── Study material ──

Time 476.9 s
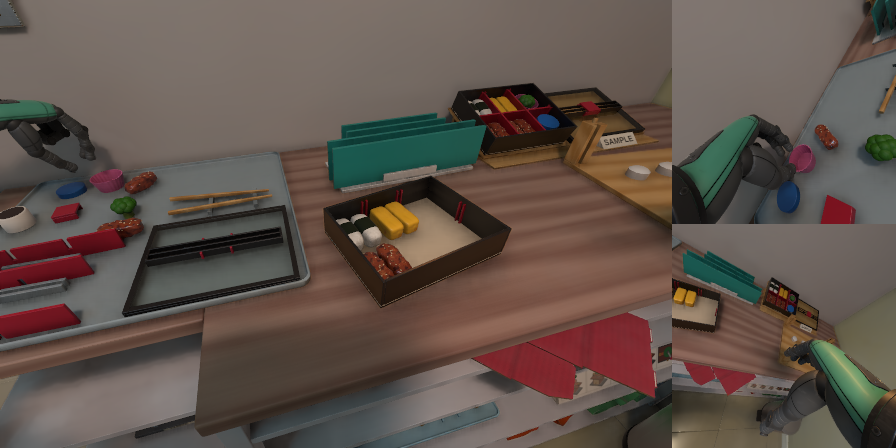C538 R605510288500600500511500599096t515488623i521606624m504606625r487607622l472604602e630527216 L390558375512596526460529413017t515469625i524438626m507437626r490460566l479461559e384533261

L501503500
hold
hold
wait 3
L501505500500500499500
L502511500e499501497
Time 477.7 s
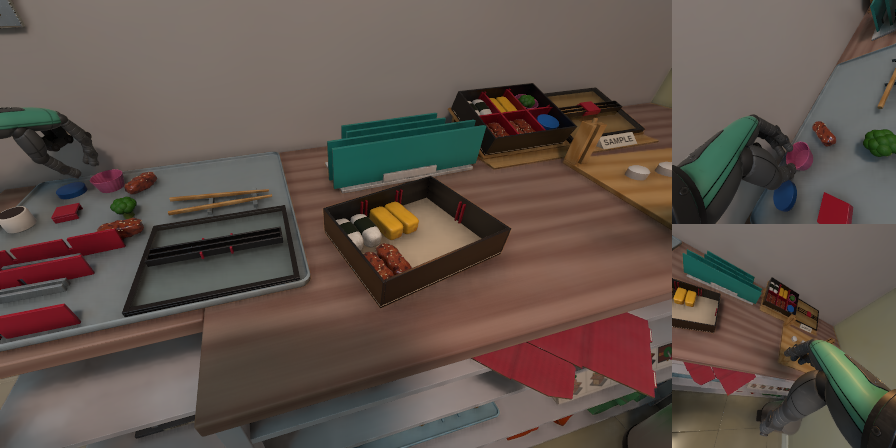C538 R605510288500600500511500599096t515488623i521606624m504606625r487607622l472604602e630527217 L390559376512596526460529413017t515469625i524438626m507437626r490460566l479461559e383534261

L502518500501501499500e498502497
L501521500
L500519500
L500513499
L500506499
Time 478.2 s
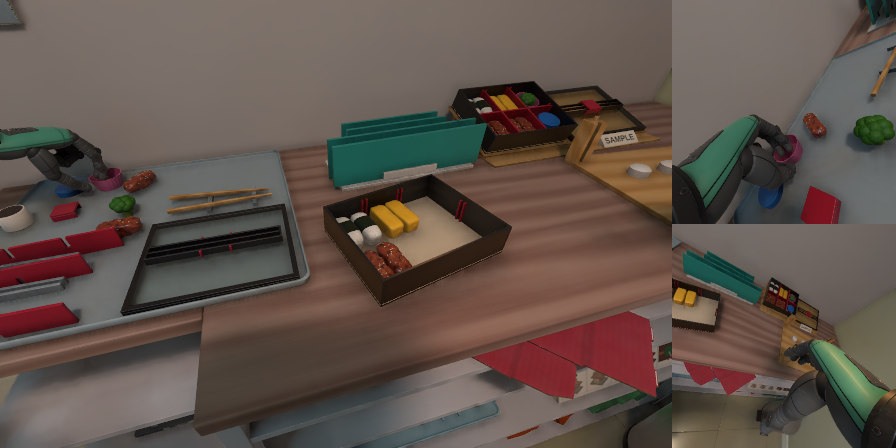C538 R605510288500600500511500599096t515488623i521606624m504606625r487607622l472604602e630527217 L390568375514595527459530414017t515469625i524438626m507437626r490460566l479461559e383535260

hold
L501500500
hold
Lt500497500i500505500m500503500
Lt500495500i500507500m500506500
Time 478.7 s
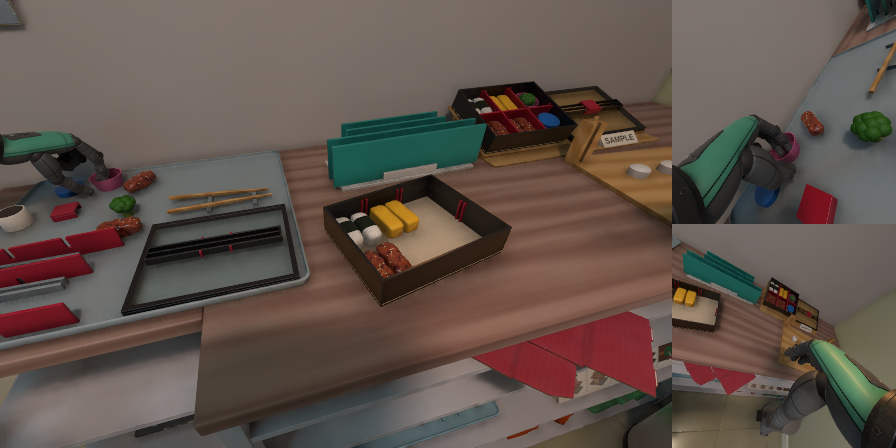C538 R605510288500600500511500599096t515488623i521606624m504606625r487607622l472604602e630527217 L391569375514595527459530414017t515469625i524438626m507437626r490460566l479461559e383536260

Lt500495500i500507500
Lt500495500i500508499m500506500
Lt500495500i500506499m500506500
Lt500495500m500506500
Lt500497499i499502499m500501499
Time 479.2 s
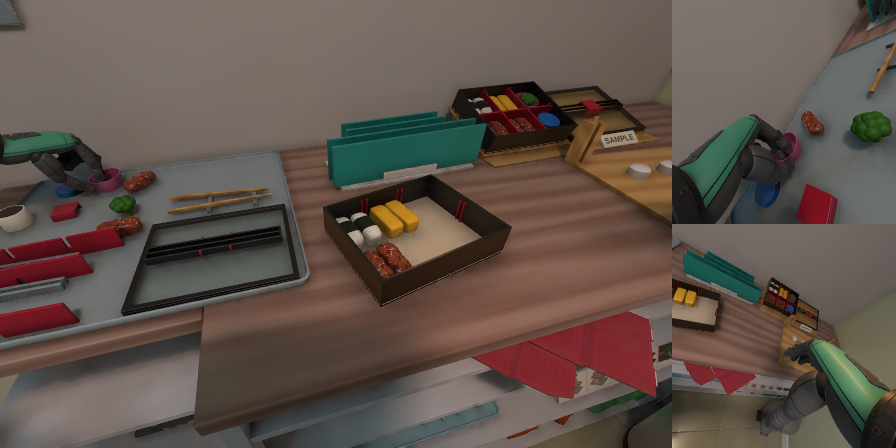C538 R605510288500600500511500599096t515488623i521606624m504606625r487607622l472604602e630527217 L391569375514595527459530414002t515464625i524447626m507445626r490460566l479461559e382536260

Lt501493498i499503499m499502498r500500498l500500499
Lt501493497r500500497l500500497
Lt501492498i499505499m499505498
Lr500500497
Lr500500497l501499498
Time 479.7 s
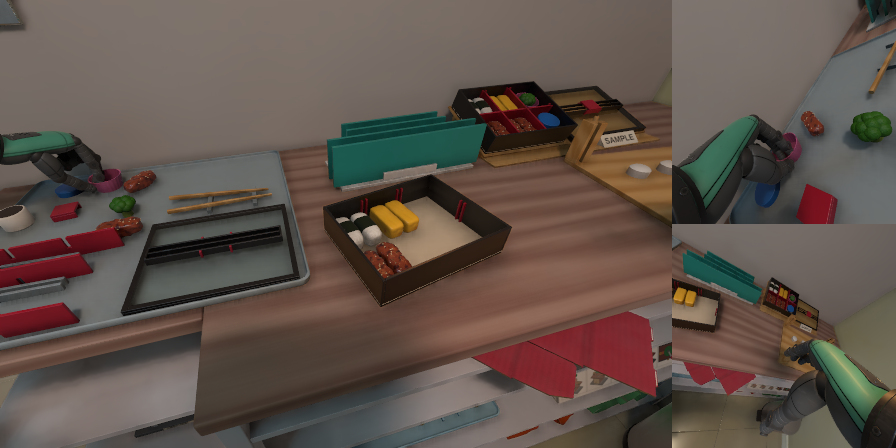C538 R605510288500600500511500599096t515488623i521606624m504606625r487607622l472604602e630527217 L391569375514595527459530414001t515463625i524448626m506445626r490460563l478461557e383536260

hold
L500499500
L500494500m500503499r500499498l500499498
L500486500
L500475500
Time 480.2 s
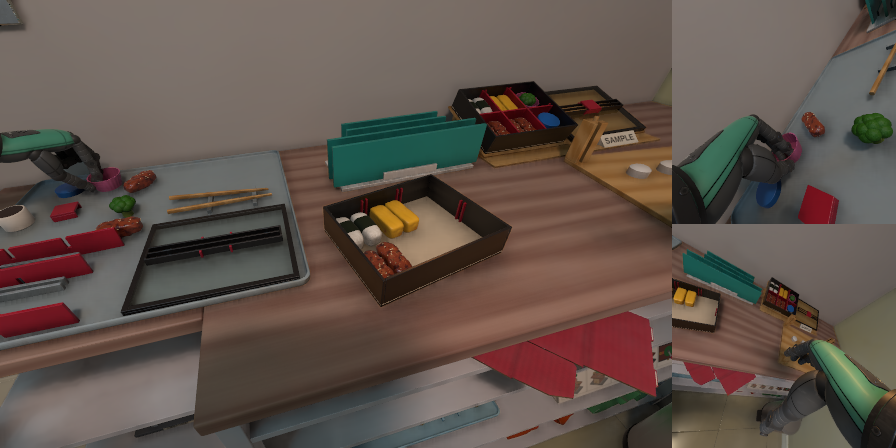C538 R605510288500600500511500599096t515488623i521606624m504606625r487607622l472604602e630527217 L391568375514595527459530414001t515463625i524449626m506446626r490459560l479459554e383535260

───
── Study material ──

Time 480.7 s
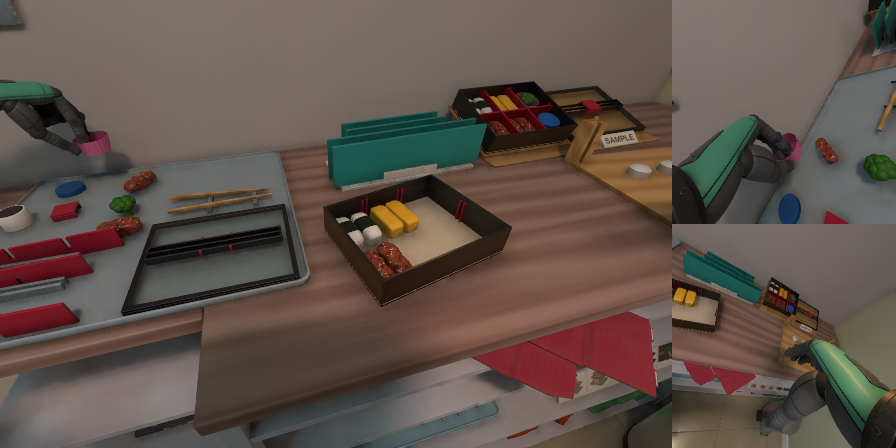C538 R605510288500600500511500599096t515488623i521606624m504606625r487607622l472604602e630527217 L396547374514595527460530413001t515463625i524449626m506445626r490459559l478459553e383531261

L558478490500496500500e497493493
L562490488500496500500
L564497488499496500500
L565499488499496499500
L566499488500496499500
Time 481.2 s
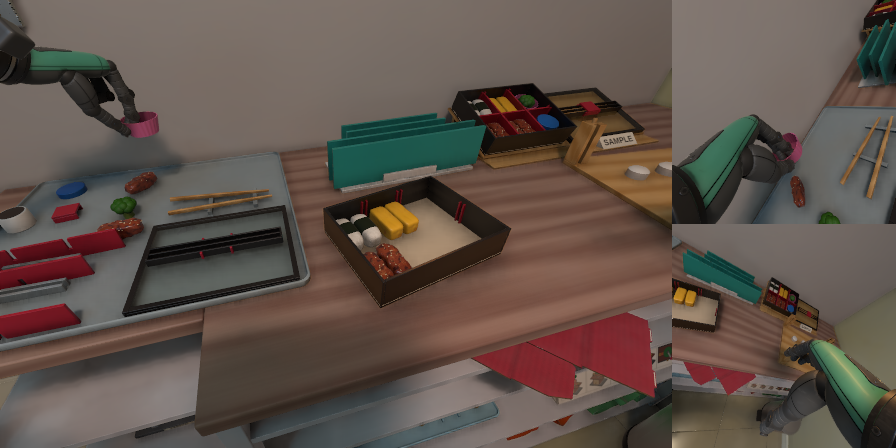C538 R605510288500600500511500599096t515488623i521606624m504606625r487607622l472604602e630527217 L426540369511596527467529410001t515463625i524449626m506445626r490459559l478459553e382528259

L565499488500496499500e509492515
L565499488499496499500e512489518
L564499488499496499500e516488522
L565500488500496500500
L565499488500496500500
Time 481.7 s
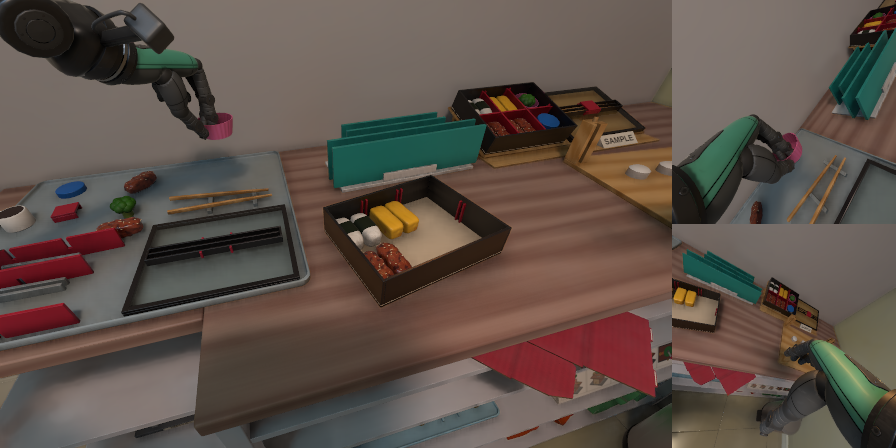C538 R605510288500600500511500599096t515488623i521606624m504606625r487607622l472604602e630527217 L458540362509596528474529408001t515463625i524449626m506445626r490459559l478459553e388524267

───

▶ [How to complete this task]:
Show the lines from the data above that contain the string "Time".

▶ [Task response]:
Time 476.9 s
Time 477.7 s
Time 478.2 s
Time 478.7 s
Time 479.2 s
Time 479.7 s
Time 480.2 s
Time 480.7 s
Time 481.2 s
Time 481.7 s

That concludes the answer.